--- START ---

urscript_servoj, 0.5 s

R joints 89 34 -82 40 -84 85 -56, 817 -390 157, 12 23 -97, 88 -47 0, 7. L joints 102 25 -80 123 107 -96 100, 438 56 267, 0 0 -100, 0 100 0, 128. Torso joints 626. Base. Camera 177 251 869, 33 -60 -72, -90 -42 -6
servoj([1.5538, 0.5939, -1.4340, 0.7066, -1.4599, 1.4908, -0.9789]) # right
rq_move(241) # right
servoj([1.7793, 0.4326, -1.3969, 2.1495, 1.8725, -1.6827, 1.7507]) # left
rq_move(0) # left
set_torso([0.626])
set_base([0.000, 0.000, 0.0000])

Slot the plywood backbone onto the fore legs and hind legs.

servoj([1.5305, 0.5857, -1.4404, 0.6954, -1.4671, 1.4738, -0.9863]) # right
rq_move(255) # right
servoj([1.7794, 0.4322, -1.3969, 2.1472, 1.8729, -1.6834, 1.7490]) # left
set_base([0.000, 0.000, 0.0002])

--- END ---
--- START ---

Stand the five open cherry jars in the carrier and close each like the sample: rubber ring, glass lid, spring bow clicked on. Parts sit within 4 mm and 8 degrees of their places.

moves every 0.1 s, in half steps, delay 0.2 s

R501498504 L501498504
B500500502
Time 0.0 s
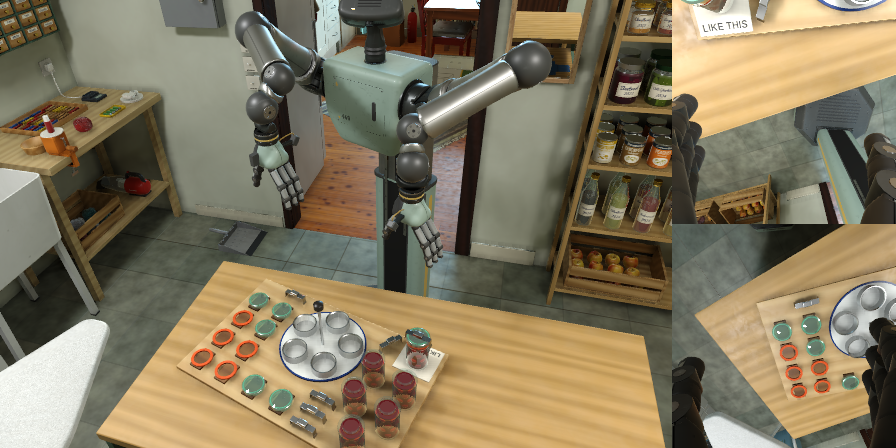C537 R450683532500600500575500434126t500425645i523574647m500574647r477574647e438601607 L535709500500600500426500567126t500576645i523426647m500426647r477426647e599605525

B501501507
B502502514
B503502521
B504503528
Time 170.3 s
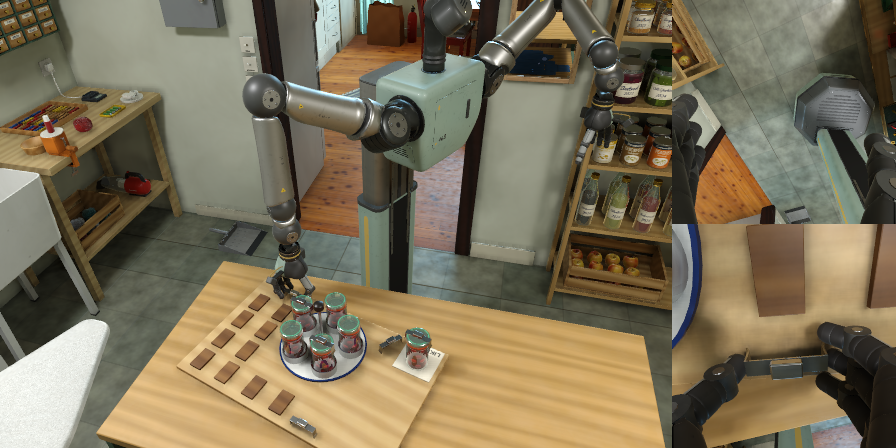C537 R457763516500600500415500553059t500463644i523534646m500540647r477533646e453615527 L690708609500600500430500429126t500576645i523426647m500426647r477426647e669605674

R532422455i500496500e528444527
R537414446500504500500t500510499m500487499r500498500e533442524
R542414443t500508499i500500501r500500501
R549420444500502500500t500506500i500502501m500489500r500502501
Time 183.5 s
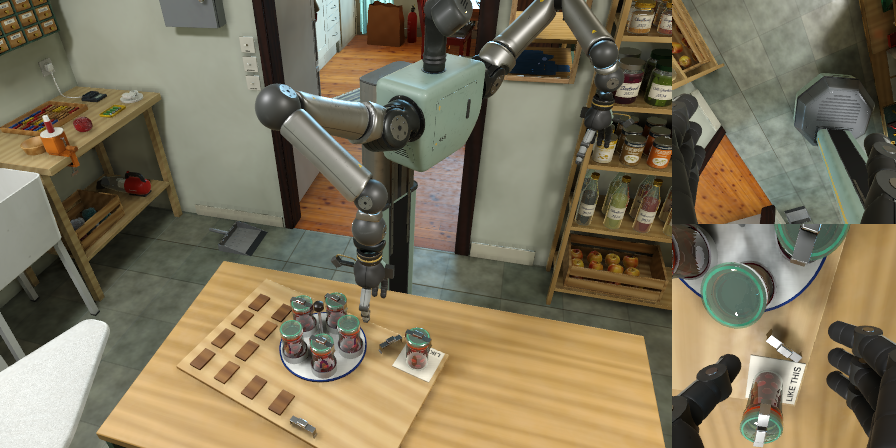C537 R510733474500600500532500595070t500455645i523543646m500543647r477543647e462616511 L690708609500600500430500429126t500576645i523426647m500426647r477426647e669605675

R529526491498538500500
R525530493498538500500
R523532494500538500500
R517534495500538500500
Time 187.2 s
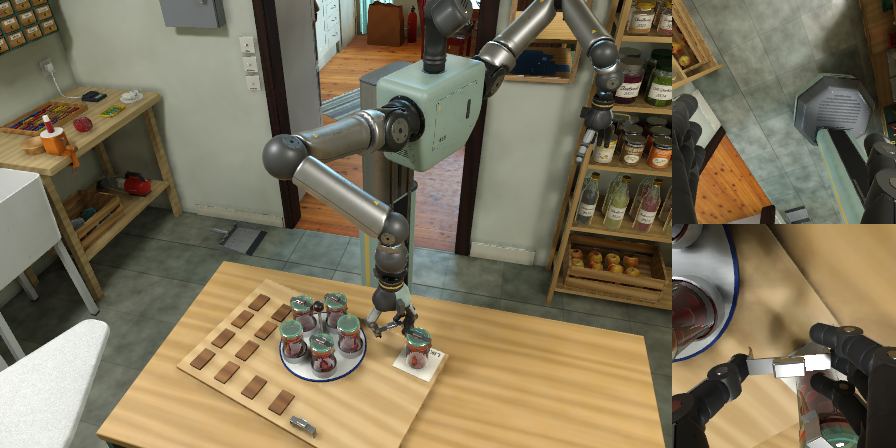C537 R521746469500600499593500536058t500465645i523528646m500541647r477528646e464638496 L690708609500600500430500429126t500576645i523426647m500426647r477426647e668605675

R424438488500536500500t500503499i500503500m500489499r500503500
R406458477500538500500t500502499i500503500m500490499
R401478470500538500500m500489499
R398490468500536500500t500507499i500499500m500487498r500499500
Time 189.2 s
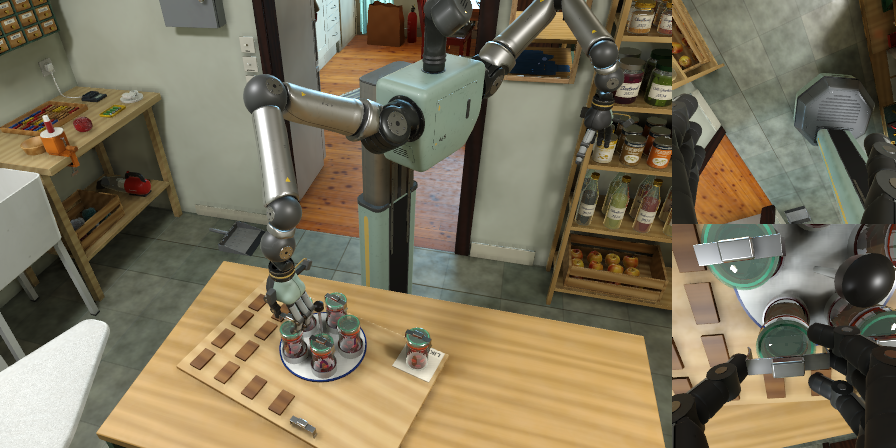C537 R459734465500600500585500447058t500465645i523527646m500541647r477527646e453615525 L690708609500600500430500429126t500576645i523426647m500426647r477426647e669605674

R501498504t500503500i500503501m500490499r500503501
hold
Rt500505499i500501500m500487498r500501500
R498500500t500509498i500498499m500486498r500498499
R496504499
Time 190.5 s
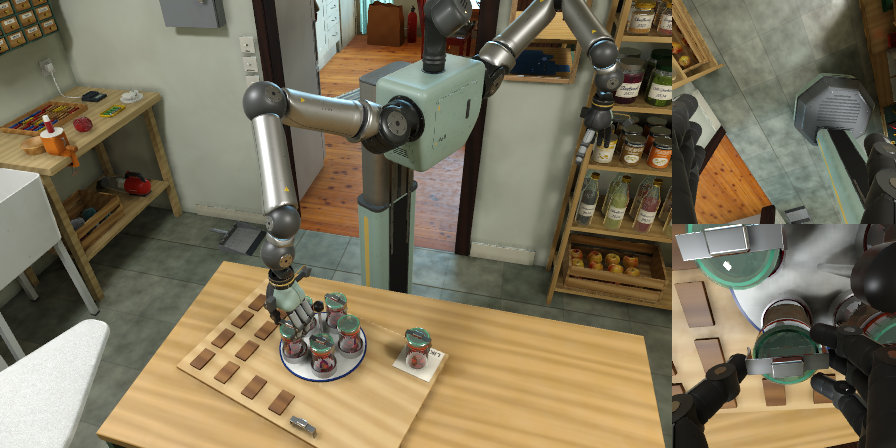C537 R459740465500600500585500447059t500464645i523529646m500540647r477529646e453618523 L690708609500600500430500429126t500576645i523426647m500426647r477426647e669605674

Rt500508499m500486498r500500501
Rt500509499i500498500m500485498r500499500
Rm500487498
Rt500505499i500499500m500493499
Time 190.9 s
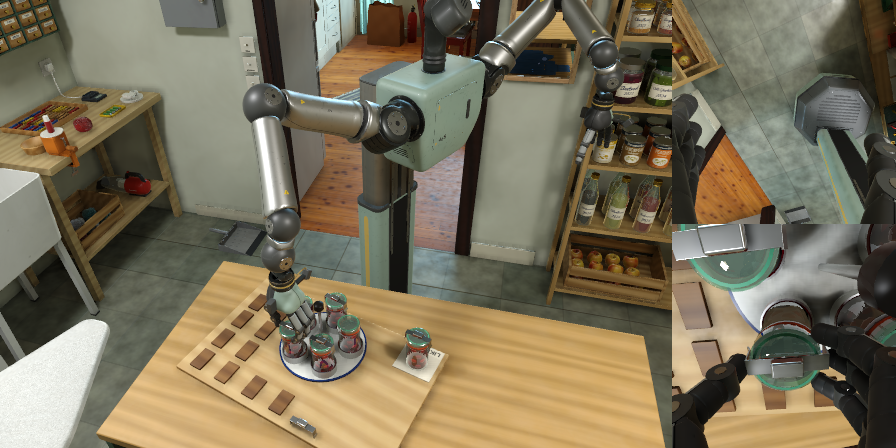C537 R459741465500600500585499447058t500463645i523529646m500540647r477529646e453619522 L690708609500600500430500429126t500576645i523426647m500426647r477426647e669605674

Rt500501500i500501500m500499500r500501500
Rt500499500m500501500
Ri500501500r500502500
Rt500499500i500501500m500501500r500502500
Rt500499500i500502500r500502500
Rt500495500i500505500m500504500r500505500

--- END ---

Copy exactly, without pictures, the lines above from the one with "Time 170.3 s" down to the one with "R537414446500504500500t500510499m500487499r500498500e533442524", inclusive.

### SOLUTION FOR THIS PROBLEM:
Time 170.3 s
C537 R457763516500600500415500553059t500463644i523534646m500540647r477533646e453615527 L690708609500600500430500429126t500576645i523426647m500426647r477426647e669605674

R532422455i500496500e528444527
R537414446500504500500t500510499m500487499r500498500e533442524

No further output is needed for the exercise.